71 The parties in the present case accepted the following summary of the principles for which the S395 is authority given by the Full Court in Minister for Immigration & Multicultural & Indigenous Affairs v VWBA [2005] FCAFC 175 at [6]:
(a) The Tribunal will err if it assesses a claim on the basis that an applicant is expected to take reasonable steps to avoid persecution if returned to his or her country of origin. The Tribunal's task is to assess what the applicant will do, not what he or she should do. See S395 at [40] and [50] per McHugh and Kirby JJ and at [80] and [82] per Gummow and Hayne JJ.
(b) If the Tribunal finds that a person will act in a way that will reduce a risk of persecution that would otherwise have been well-founded, the Tribunal must consider why the person will act in that way. If it fails to do so, it commits a jurisdictional error. See S395 at [43] and [53] per McHugh and Kirby JJ and at [88] per Gummow and Hayne JJ.

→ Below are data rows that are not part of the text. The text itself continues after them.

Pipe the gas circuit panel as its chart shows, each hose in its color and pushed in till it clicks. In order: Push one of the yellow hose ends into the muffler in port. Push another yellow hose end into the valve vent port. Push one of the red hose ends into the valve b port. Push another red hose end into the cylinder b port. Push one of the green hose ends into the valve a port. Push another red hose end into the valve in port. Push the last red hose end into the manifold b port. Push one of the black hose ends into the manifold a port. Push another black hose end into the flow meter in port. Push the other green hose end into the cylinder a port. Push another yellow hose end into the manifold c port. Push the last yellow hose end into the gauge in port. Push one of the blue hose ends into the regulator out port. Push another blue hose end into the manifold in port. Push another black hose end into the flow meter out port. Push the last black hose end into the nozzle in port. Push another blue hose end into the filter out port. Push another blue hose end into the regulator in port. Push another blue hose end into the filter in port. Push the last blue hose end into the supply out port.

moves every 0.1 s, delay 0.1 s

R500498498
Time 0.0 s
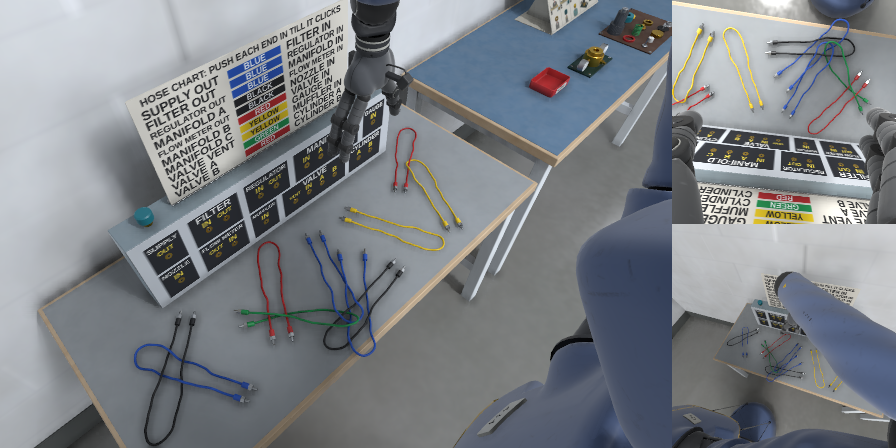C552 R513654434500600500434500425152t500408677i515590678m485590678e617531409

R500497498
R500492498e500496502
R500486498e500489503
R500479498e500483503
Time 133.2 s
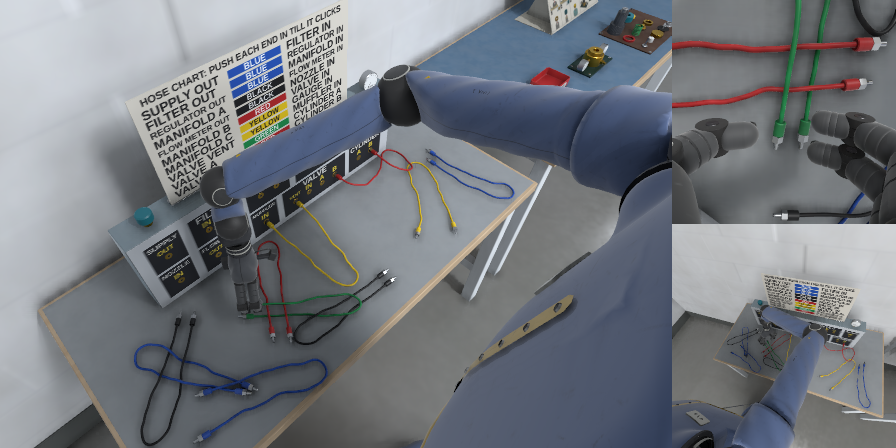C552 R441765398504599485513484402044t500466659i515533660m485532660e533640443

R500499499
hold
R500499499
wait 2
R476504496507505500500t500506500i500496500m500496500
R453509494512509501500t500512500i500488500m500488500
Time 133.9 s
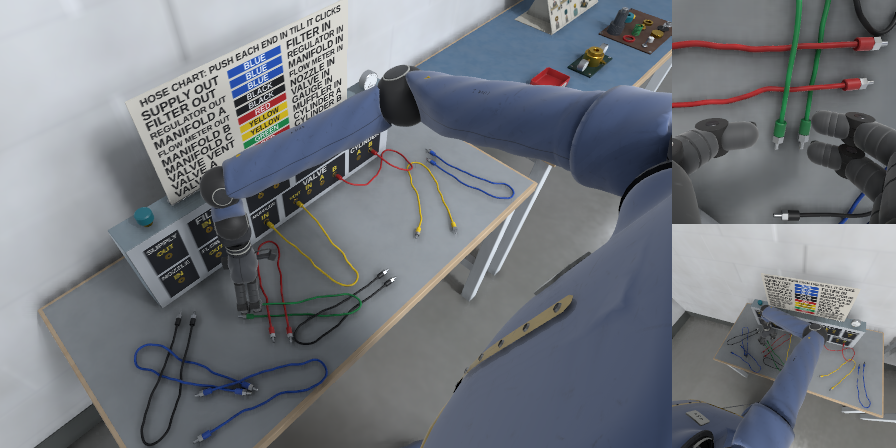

(c) The Tribunal will err if, having found that a person will act in a way that will reduce a risk of persecution, it does not go on to consider whether the person nevertheless has a well-founded fear of persecution because, despite the conduct that reduces the risk, there is still a real risk that the person will be persecuted. See S395 at [56] per McHugh and Kirby JJ and at [85]-[86] per Gummow and Hayne JJ.
(Original emphasis.)
72 Most of these issues do not arise on a consideration of the first ground of appeal in the present case. The tribunal did not assess the appellant's claim on the basis that he was expected to take reasonable steps to avoid persecution if he were returned to his country of origin. That is, the tribunal did not assess what the appellant should (as opposed to would) do, in relation to the disclosure of his drug and criminal history, or require him to behave in any particular manner. RRT [28] contained nothing more than an observation about the state of the evidence and a finding of fact about the prospect of the appellant's drug and criminal history becoming known.
73 Moreover, there is nothing in the documentation before the tribunal or in the transcript of the evidence to suggest that the appellant was concerned that, if his history of drug abuse or his criminal record became known to a potential employer or accommodation provider, somehow others, who were hostile to westernised Pakistanis, might come to know of it also and, as a result, cause him harm. The interpretation the tribunal put on this evidence was quite different. At [13] the tribunal summarised the evidence in this way:
The applicant also said that he will be unable to get employment in Pakistan, or to obtain accommodation because of his criminal record … When I asked why he thought his criminal record would become known, he responded that he does not know how it works in Pakistan, that it is pretty corrupt so maybe they only give jobs to people they know, or maybe because he looks Westernised they will ask questions or they will find out when he returns.
74 The tribunal's finding at RRT [28] must be read in context. This is part of that context. It is apparent that the tribunal took the appellant to be saying that he feared his drug and criminal history would preclude him from obtaining work or housing and no more.